Il presidente della Repubblica ufficialmente tace e si aggrappa all'ultimo alleato entrato nella maggioranza, l'ex capitano dell'esercito Manfred Reyes Villa dell'Nfr uscito dall'opposizione solo lo scorso agosto in cambio di tre ministeri, nove vice ministri e tre ambasciatori. Per ora promette fedeltà, ma una grossa fetta del suo partito chiede la testa del presidente.

Sanchez de Lozada, con l'acqua alla gola nonostante la totale copertura ricevuta dalla Casa Bianca (l'Ue tace), rende appetibile il teorema sulla congiura internazionale ordita a suo danno facendo circolare la voce che i servizi segreti da tempo saprebbero da chi riceve ordini il leader dell'opposizione Evo Morales. Da Hugo Chavez, lascia intendere il presidente. E' lui a invitare Morales spesso e volentieri a Caracas. E' lui a ospitare incontri internazionali sui movimenti dei campesinos. E' lui il vero referente dei rivoltosi.

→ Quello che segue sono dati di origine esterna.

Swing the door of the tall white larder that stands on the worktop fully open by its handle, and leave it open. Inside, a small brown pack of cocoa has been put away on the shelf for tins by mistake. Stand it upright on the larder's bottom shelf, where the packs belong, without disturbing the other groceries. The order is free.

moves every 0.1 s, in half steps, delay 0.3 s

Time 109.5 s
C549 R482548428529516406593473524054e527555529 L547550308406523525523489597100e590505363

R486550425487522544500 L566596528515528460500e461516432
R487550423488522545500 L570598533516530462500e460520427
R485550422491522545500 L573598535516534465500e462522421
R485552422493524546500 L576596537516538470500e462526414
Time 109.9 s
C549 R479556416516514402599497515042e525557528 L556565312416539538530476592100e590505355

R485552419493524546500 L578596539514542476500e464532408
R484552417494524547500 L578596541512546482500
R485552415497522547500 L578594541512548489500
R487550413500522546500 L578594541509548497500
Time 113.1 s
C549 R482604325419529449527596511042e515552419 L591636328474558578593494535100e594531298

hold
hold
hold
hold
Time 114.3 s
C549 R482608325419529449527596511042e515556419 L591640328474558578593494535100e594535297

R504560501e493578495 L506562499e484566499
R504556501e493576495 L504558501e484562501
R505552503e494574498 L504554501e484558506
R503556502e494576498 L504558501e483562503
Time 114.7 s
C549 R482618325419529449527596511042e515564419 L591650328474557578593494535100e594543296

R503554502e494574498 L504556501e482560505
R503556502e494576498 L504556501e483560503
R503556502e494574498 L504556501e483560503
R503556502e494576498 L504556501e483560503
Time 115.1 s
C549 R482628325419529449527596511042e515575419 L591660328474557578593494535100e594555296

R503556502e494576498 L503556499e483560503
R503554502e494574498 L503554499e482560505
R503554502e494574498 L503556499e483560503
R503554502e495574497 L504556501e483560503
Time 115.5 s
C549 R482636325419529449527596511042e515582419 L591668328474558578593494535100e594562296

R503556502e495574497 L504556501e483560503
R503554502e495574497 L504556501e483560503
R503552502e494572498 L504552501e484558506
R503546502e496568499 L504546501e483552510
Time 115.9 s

E per confermare la pericolosità delle frequentazioni venezuelane dei suoi oppositori, ha dato ordine di arrestare all'aeroporto la delegazione boliviana di ritorno dall'incontro di Via Campesina a Caracas. Quattro persone, tra le quali il giornalista Alex David Contreras che accompagna quasi sempre Evo Morales all'estero, sono stati prelevati dagli agenti al loro arrivo allo scalo di Santa Cruz e tenuti in cella per mezza giornata.